The good news that Microsoft shares up 2.9% came from an unexpected source: the U.S. Supreme Court. This morning, the nation's highest court chose not to grant certiorari to a 10-year-old case against Microsoft from Novell, which asserted that Microsoft had wielded monopoly power in choosing not to share some proprietary details of its Windows 95 operating system. Novell, which owned the competing WordPerfect word-processing software for a couple of years during the 1990s, argued that by withholding that information, Microsoft gave an unfair competitive advantage to its Word and other office software. The Supreme Court's decision leaves an appeals-court decision against Novell intact, and more importantly marks an end to another antitrust-related episode in Microsoft's checkered past.

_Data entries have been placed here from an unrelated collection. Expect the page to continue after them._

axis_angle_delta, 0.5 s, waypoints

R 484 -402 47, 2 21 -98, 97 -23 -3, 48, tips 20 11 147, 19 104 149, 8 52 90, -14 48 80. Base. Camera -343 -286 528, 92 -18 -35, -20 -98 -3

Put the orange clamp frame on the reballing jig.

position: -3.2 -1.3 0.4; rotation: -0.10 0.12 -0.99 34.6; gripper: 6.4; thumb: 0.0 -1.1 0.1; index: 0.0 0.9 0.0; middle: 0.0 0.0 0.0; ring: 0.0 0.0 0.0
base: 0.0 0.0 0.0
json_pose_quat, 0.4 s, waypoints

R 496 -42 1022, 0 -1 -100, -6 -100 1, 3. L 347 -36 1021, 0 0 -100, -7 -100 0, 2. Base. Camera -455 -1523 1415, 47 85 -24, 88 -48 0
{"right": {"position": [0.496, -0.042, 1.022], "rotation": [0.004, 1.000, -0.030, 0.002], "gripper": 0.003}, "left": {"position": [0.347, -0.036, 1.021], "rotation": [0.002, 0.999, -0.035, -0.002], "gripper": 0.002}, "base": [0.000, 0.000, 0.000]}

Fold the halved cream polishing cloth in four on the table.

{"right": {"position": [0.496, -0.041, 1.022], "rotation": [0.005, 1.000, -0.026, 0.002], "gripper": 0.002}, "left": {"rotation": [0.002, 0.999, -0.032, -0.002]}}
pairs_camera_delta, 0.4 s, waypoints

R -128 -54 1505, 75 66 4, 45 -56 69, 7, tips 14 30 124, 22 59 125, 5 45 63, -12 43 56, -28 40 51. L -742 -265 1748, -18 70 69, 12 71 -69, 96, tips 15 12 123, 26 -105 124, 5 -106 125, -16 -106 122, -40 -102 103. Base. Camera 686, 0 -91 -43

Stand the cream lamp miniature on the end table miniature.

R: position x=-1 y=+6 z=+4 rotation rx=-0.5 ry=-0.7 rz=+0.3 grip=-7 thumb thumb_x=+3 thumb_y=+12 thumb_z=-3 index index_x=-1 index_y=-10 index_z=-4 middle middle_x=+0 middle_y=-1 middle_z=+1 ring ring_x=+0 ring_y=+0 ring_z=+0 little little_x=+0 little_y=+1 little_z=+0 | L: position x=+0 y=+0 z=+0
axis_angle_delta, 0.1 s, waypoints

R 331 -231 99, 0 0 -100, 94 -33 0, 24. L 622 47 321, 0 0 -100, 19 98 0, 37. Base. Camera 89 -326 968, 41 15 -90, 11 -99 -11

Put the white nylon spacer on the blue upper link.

Meanwhile, IBM jumped 2%, with its upward move having even more influence in pushing the Dow higher because of its high share price. The tech giant announced that it would try to bridge an information gap between its cloud services and its customers by launching a cloud marketplace. IBM's move responds to similar offerings by other cloud-computing companies and should help Big Blue's current and potential future customers get a better sense of what IBM service offerings can do to address their specific needs. IBM hopes that by making its services more readily available, customers will find them more easily, take greater advantage of them, and learn about them in a way that will encourage sales in the future. If it works, IBM's cloud marketplace could produce more of the high-margin services revenue that the company will rely on for profit growth in an environment in which sales growth has been hard to find.

M&A activity always has a quick impact on markets, but it's smart to look beyond those headlines at other stocks that are moving Wall Street. That way, you can decide whether market gains are sustainable or just a one-time aberration.